Scheme Harmonic Function

Question

Is there a way to write this function using an if statement instead of cond? The following works as intended, but I was curious to see another option.

(define (harmonic-numbers n)
    (cond ((= n 1) 1)
       ((> n 1) (+ (/ 1 n)
       (harmonic-numbers(- n 1))))))

Answer 1

Of course, a cond can be implemented as a series of nested ifs. Notice that you have a potential bug in your code, what happens if n is less than 1?

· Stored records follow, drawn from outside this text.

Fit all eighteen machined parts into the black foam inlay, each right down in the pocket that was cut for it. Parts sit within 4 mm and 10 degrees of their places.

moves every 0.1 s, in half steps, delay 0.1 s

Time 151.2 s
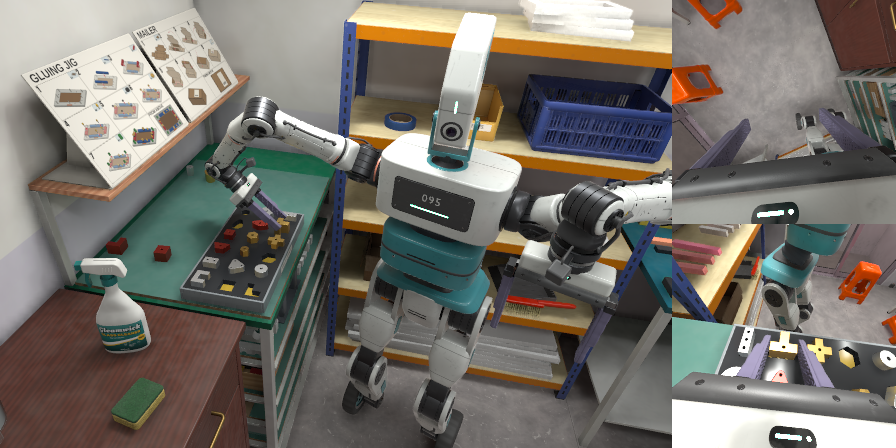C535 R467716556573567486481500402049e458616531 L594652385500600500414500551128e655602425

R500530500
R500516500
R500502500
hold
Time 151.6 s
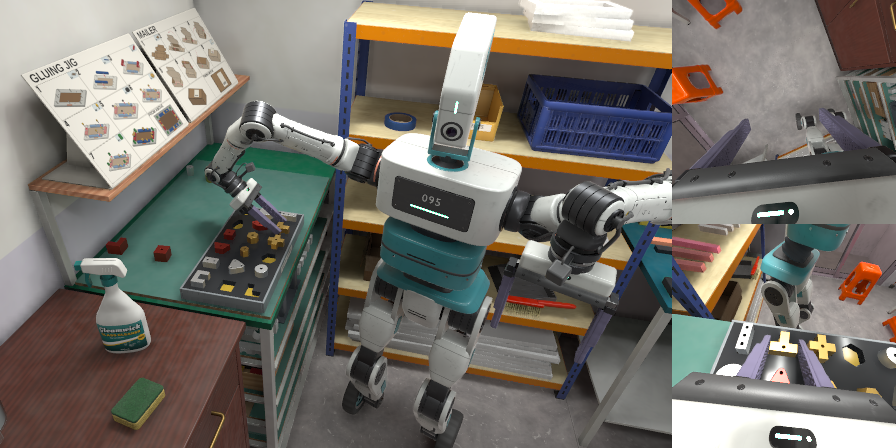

(define (harmonic-numbers n)
  (if (= n 1)
      1
      (if (> n 1)
          (+ (/ 1 n) (harmonic-numbers (- n 1)))
          (error 'undefined))))

Depending on the Scheme interpreter in use, the if form might require you to always provide an "else" part for all conditions (which is why I signaled an error if n is less than 1). Other interpreters are not as strict, and will happily allow you to write a one-armed condition:

(define (harmonic-numbers n)
  (if (= n 1)
      1
      (if (> n 1)
          (+ (/ 1 n) (harmonic-numbers (- n 1))))))

EDIT

Now that we've established what happens if n is less than one, we can write a simpler version using if:

(define (harmonic-numbers n)
  (if (<= n 1)
      1
      (+ (/ 1 n) (harmonic-numbers (- n 1)))))

And here's the equivalent version using cond:

(define (harmonic-numbers n)
  (cond ((<= n 1) 1)
        (else (+ (/ 1 n) (harmonic-numbers (- n 1))))))